Instructor: 00:00 A wonderful property of stateful computations is that they can be composed like any other function. To see how we can use familiar function composition to represent our flows, we'll start by getting to know this compute function.
00:13 Compute is defined as a function that takes a number and returns a state number of number. We take this number N and lift it into a state, using this of construction helper, and then proceed to chain our various stateful interactions over our lifted value.
00:28 For our first interaction, we have this add-state function, which takes a number and returns a state number of number. Next up is ink state, which also takes a number to a state number of number.

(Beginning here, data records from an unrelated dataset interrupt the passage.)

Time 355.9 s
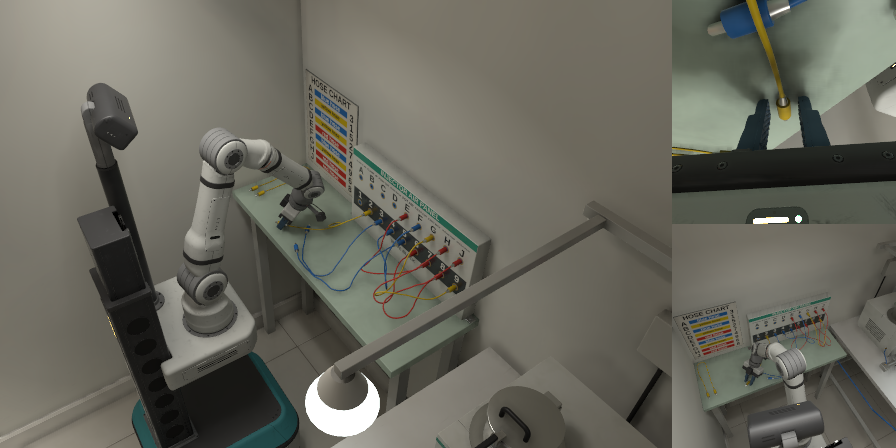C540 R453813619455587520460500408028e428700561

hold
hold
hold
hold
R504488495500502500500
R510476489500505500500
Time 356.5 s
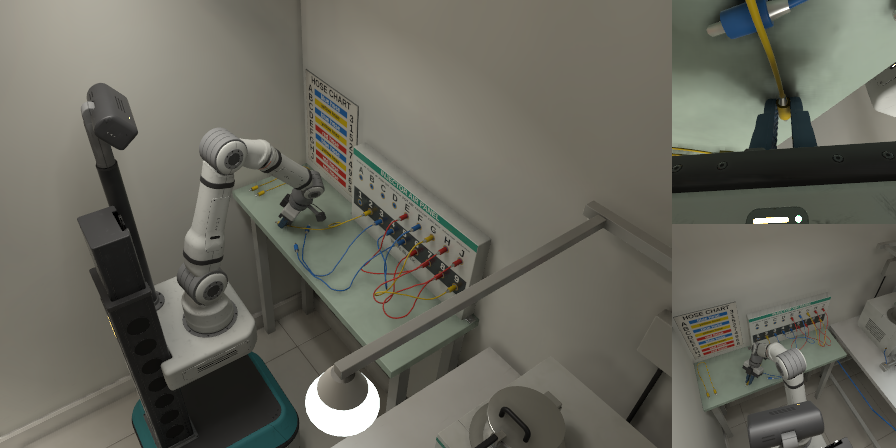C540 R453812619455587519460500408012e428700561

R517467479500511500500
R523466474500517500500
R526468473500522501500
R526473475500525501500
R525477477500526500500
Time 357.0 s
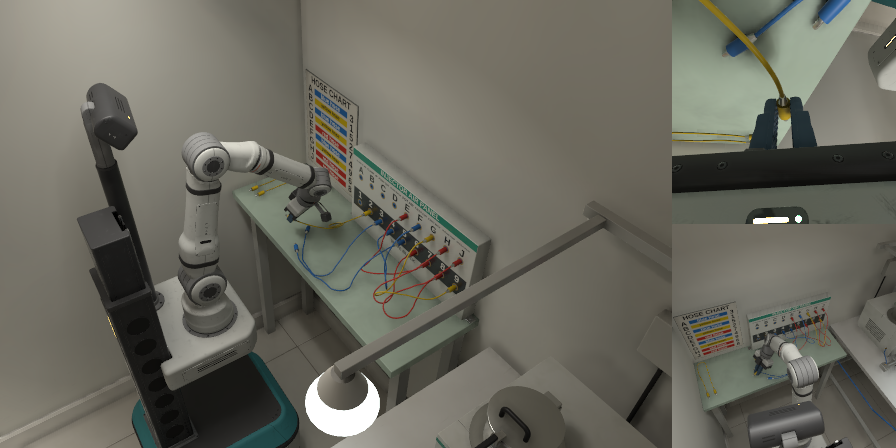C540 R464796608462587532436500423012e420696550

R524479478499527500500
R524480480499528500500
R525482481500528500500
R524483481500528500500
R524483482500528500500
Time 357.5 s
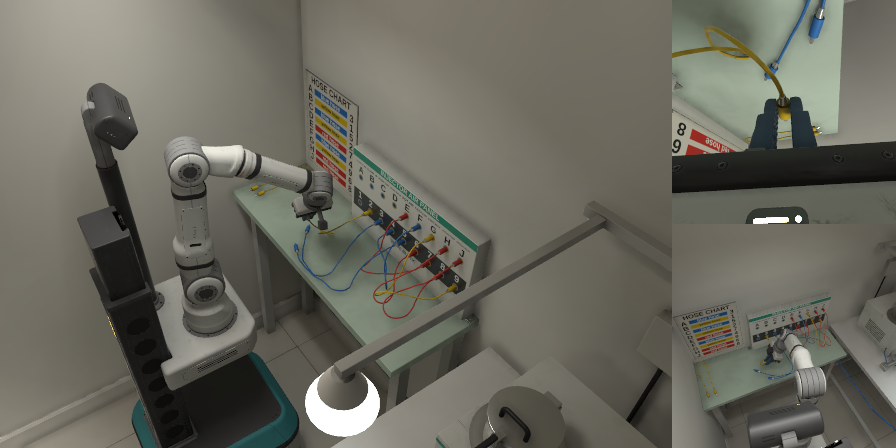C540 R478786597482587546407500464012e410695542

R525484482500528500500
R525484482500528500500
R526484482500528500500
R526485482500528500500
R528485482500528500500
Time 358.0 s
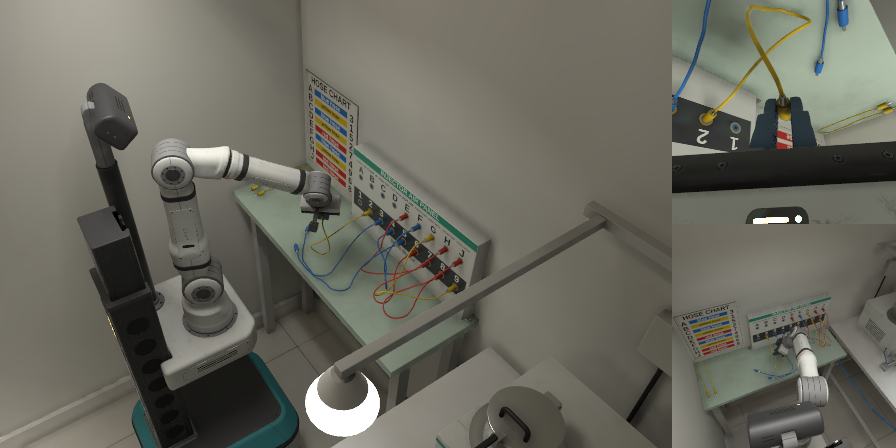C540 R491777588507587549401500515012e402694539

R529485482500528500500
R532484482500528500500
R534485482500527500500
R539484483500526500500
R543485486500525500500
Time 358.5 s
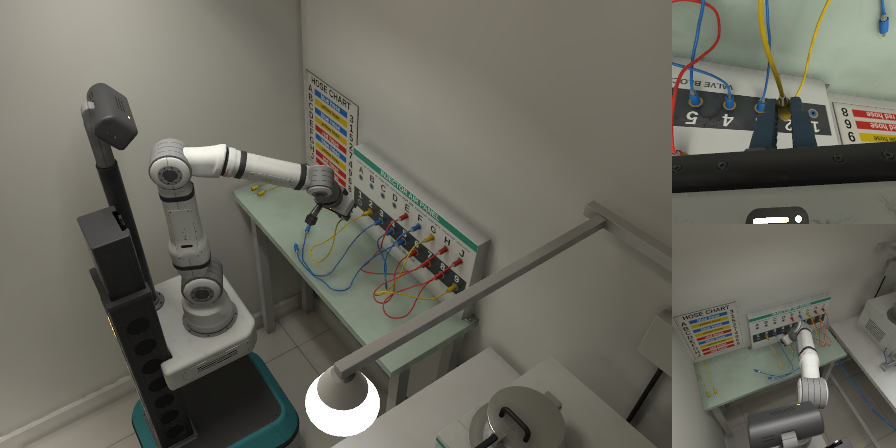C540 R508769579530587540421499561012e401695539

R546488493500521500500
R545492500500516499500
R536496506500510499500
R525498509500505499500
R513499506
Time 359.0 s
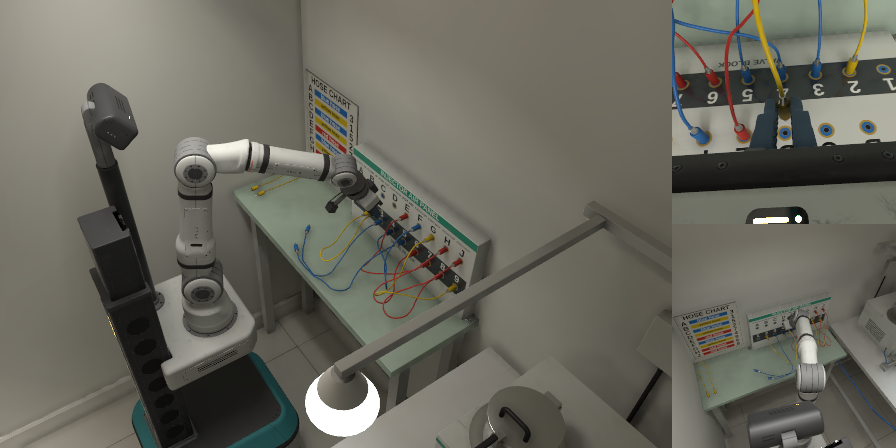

00:42 Finally, we have multiply state, whose SIG-y is, you guessed it, a number to a state number of number. Let's log this out to see what compute is doing for us.
00:53 We log the result of calling compute with the number 10 and we get back our expected state instance. When run with an initial state of 2, we get back a pair 36, 3.
01:05 Let's see if we can figure out how we got here. We start with some N, or 10 in our case, which is lifted into the resultant of our state instance. Then, we chain add state, which adds the resultant 10 to the state 2, giving us back a new state instance with 12 in the resultant.
01:22 We then chain in ink state, resulting in another state instance that increments our state of 2 by 1, resulting in a state of 3, while leaving our resultant untouched for a value of 12.
01:35 Finally, we wrap up this computation by chaining multiply state, which gives us back yet another instance. This time multiplying the resultant 12 by the state 3, giving us back our pair 36, 3.
01:48 One thing our keen eyes may have noticed is that including compute, every transaction we've defined has this signature number to a state number of number. The signature also shows up in our definition of chain.
02:01 Using a more generic form of A to a state S of B, we can represent this signature in an even more generic form, by replacing our state S with an M, resulting in a SIG-y that reads as an arrow from any A to a given M of B.
02:17 In this more generic form, this type of arrow is known as a Kleisli arrow, which is the namesake of a brilliant fellow by the name of Heinrich Kleisli.
02:26 One property of these types of functions is that they can be composed, but normal composition isn't going to work here. We need a specialized function in Compose-K, which we'll bring in from crocks.
02:38 Compose-K will compose any given Kleisli arrows together as long as our M's match up. To see how we can lean on composition for computation, we'll start with our first two functions, add state and ink state.
02:51 Let's combine them by creating a new function called add and ink. Using our familiar signature, we'll define add and ink as a function that takes a number to a state number of number, matching the same signature of the functions being composed.
03:06 Implementation is a breeze. We just call Compose-K, passing it our function, starting with a quick pluck and paste of ink state, as it needs to be called after our call to add state, which we'll also pluck out of our old flow and paste into our composition.
03:22 After a little cleanup, we'll reuse one of the chains by dropping in our new composition. With a little save, we see we get back our pair 36, 3. Another beautiful property of this signature is that, much like a forklift, we can use these functions to lift our values for us, making this call to of obsolete, with a little rearrangement.
03:43 We just take our given N and apply it to our new composition. Give it a save, and we still get back our pair 36, 3.
03:53 Why stop there? As multiply state is chained, we can get a little cute for a second and turn the rest of this into another composition. We just use Compose-K again, arranging it so that multiply state is called after our first composition, add an ink.
04:09 We get rid of all these nasties at the bottom and remove the arrow, as Compose-K will provide us with all the function we'll need. With a quick save, we see we still get back our pair 36, 3. Simply beautiful.